Khan’s journey began in Soweto. He joined the police as a young constable nearly 36 years ago. He’s stood guard as personal protector to Nelson Mandela. He rose through the ranks to now head up Crime Intelligence and Counter-intelligence, as well as the Anti-Kidnap Unit. His years in uniform bring weight, but also humility.

He recalls Mandela telling him once: “A jet cannot turn back in a storm. It must press on.” That idea, of persistence in face of difficulty, seems to guide him still.

Service Over Status

Khan says the reward isn’t promotions or press coverage. It’s gratitude. The moments when people tell him his efforts made a difference. He talks about policing not as a job, as a position, but a calling.

He believes strongly in working within the constitution and law even when that earns criticism. He accepts it. If everyone is pleased with you, he says, you’re probably not doing much.

Strength in Collaboration

He’s clear about how much he needs others. With only about 180,000 SAPS officers for over 60 million people, the job is bigger than one man, one unit. He calls for private security, local community involvement, everyone acting as “eyes and ears.”

He points out private security adds more than 500,000 people. Combined forces, he suggests, can stretch police capacity more effectively than when institutions work in silos.

Public Mood & Reaction

On social media yesterday, people praised Khan’s humility. Someone wrote: “Real leadership is serving without seeking praise.” Others noted they seldom hear positive stories about intelligence officers. Some callers suggested these stories build trust in policing.

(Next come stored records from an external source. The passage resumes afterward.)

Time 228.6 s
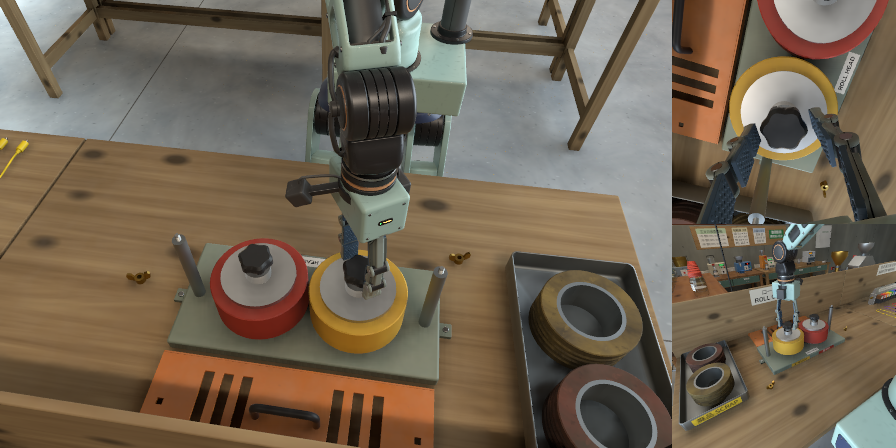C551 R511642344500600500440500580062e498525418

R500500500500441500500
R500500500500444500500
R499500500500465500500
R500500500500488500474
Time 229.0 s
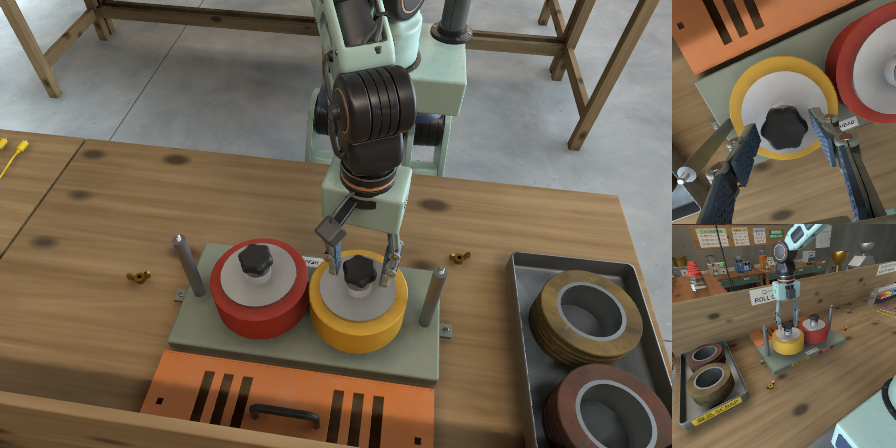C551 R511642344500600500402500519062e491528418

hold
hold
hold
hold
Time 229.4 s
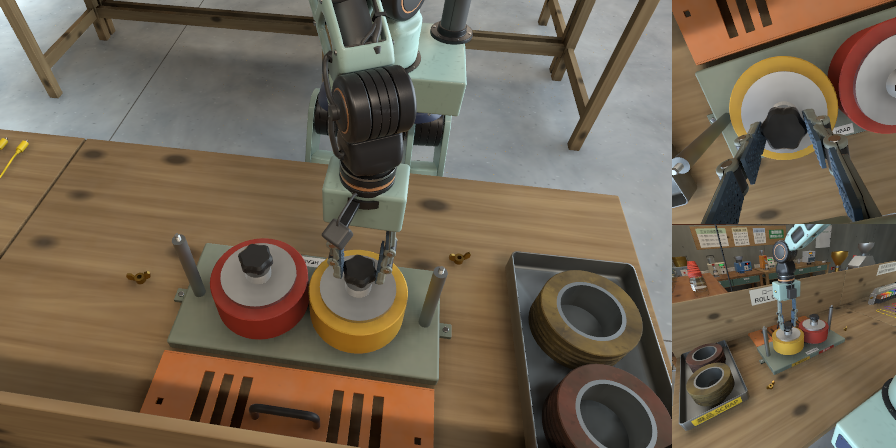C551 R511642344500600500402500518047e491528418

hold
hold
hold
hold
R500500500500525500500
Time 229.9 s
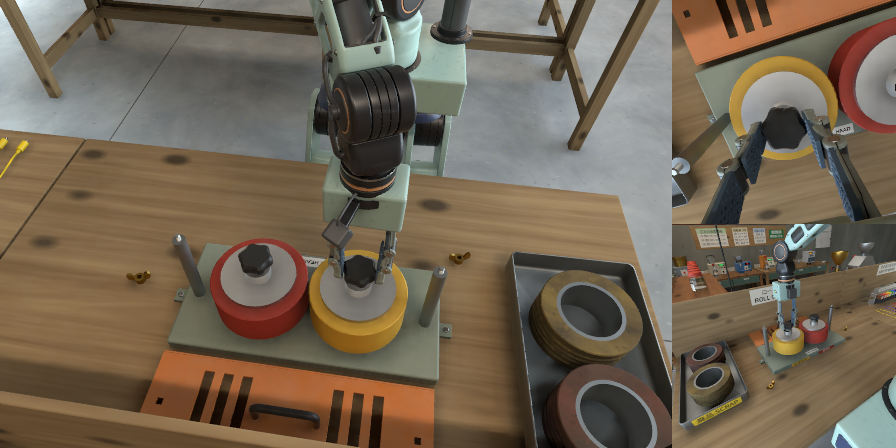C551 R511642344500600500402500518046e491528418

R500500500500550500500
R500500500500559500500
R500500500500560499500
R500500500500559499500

Still, some express frustration. They worry that good intentions aren’t enough unless backed by results. “Is this all rhetoric?” one commenter asked. “We need more crime falling, fewer kidnaps, safer streets.”

Gaps & What’s Next

What the coverage doesn’t yet show:

  • Data: what measurable results Khan’s units have produced recently? Kidnapping cases solved or prevented, intelligence operations disrupted.

  • Challenges: resource constraints, internal corruption, or political pressures are hinted at in general discussions about Crime Intelligence but not fully addressed in public.

  • How community oversight or accountability plays in his leadership.

If his calling is to serve, South Africans will expect transparency, results, and ongoing engagement.

Final Word: Bridging Promise and Reality

Feroz Khan’s story matters because it offers something rare: a senior law-enforcement voice talking about people before position. But talk is not enough. Communities need to see outcomes: crime falling, kidnaps addressed, trust built.

His path reminds us that public servants with integrity are valuable. But for that value to mean something, citizens must see them acting, not just speaking.